00:02:12.790 --> 00:02:25.450
Because 𝑃 times 𝑉 divided by 𝑇 is equal to a constant, we can say that our gas’s pressure times its volume divided by its temperature at any instant is equal to its pressure times its volume divided by its temperature at any other moment.
00:02:25.910 --> 00:02:32.780
In our problem statement, we’re given some of what we could call initial and final conditions for the pressure, volume, and temperature of our gas.
00:02:33.060 --> 00:02:37.490
For example, at first, the volume of the gas is 0.022 cubic meters.
00:02:37.610 --> 00:02:39.490
We can label that quantity 𝑉 one.
00:02:39.870 --> 00:02:43.650
Likewise, the gas initially has a temperature of 348 kelvin.

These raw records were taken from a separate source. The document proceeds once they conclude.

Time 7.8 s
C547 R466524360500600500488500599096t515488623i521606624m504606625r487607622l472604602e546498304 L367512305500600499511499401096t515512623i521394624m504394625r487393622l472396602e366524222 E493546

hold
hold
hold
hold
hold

00:02:43.870 --> 00:02:45.190
We’ll call that 𝑇 one.
00:02:45.620 --> 00:02:51.090
Then, the gas temperature is increased to 512 kelvin, and we’ll call that 𝑇 two.
00:02:51.400 --> 00:02:55.710
We want to solve for the volume of the gas after it’s been heated, which we’ll call 𝑉 two.

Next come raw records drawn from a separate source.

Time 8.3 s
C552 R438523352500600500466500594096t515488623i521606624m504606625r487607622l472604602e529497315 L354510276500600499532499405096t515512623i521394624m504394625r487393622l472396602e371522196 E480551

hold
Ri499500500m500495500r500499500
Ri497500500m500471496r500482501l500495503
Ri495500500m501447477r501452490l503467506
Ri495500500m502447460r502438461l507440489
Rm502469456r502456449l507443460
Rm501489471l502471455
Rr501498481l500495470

00:02:56.260 --> 00:03:00.220
In this equation, we see that 𝑉 two is present, but it’s not yet isolated.
00:03:00.460 --> 00:03:05.990
We can make 𝑉 two the subject of this equation though by multiplying both sides by 𝑇 two divided by 𝑃 two.
00:03:06.270 --> 00:03:10.350
That way, on the right-hand side, 𝑃 two cancels out as does 𝑇 two.
00:03:10.690 --> 00:03:13.410
That gives us an equation where 𝑉 two is the subject.
00:03:13.600 --> 00:03:20.490
It’s equal to 𝑉 one times the ratio of pressures, 𝑃 one to 𝑃 two, times the ratio of temperatures, 𝑇 two to 𝑇 one.
00:03:20.810 --> 00:03:30.370
Looking back at the information we’ve been given, we see that we’ve been told the two temperatures as well as the initial volume 𝑉 one, but we’re not told anything about the specific values of 𝑃 one and 𝑃 two.
00:03:30.530 --> 00:03:38.470
However, we are told that the lid in our cylinder did rise enough so that the pressure in the cylinder at the end was the same as it was at the beginning.
00:03:38.720 --> 00:03:42.810
That is, the pressures were equalized so that 𝑃 one is equal to 𝑃 two.
00:03:43.050 --> 00:03:48.720
So, whatever is the particular value of these pressures, they’re the same, and therefore their ratio is equal to one.
00:03:49.020 --> 00:03:53.890
Our equation for 𝑉 two then simplifies to 𝑉 one times 𝑇 two divided by 𝑇 one.
00:03:54.100 --> 00:04:02.340
To carry out this final calculation, let’s clear some space at the top of our screen and then substitute in our values for 𝑉 one, 𝑇 two, and 𝑇 one.
00:04:02.800 --> 00:04:05.770
Notice that both of our temperatures are expressed in kelvin.
00:04:05.910 --> 00:04:10.010
Therefore, these units will cancel out, and we’ll be left with final units of meters cubed.
00:04:10.390 --> 00:04:15.190
Rounding this result to three decimal places, we get 0.032 cubic meters.
00:04:15.230 --> 00:04:19.410
This is the final volume of our gas after it’s expanded to equalize pressures.
00:04:19.650 --> 00:04:22.390
And note that this volume is indeed larger than 𝑉 one.